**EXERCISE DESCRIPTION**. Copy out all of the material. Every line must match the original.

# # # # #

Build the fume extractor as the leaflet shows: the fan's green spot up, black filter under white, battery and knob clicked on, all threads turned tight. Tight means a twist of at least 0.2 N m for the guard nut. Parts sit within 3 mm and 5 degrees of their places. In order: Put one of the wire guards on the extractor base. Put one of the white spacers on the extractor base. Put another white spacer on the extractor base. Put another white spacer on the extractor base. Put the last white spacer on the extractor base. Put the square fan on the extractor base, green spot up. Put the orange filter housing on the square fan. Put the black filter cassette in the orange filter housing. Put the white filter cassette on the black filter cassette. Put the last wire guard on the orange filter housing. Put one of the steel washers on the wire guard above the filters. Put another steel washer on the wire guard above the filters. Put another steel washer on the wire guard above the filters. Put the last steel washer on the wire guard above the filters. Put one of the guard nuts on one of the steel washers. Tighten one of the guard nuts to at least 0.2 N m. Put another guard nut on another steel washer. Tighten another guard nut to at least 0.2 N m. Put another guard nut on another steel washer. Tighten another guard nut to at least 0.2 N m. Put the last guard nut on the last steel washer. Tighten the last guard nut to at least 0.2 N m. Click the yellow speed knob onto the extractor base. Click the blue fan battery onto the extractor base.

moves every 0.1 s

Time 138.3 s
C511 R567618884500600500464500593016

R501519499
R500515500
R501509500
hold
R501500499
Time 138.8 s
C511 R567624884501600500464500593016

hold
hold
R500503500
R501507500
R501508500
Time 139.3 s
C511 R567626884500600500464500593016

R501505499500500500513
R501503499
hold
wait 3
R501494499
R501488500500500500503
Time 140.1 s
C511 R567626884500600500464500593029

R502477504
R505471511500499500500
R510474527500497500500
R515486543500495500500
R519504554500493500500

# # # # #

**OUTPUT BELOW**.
Build the fume extractor as the leaflet shows: the fan's green spot up, black filter under white, battery and knob clicked on, all threads turned tight. Tight means a twist of at least 0.2 N m for the guard nut. Parts sit within 3 mm and 5 degrees of their places. In order: Put one of the wire guards on the extractor base. Put one of the white spacers on the extractor base. Put another white spacer on the extractor base. Put another white spacer on the extractor base. Put the last white spacer on the extractor base. Put the square fan on the extractor base, green spot up. Put the orange filter housing on the square fan. Put the black filter cassette in the orange filter housing. Put the white filter cassette on the black filter cassette. Put the last wire guard on the orange filter housing. Put one of the steel washers on the wire guard above the filters. Put another steel washer on the wire guard above the filters. Put another steel washer on the wire guard above the filters. Put the last steel washer on the wire guard above the filters. Put one of the guard nuts on one of the steel washers. Tighten one of the guard nuts to at least 0.2 N m. Put another guard nut on another steel washer. Tighten another guard nut to at least 0.2 N m. Put another guard nut on another steel washer. Tighten another guard nut to at least 0.2 N m. Put the last guard nut on the last steel washer. Tighten the last guard nut to at least 0.2 N m. Click the yellow speed knob onto the extractor base. Click the blue fan battery onto the extractor base.

moves every 0.1 s

Time 138.3 s
C511 R567618884500600500464500593016

R501519499
R500515500
R501509500
hold
R501500499
Time 138.8 s
C511 R567624884501600500464500593016

hold
hold
R500503500
R501507500
R501508500
Time 139.3 s
C511 R567626884500600500464500593016

R501505499500500500513
R501503499
hold
wait 3
R501494499
R501488500500500500503
Time 140.1 s
C511 R567626884500600500464500593029

R502477504
R505471511500499500500
R510474527500497500500
R515486543500495500500
R519504554500493500500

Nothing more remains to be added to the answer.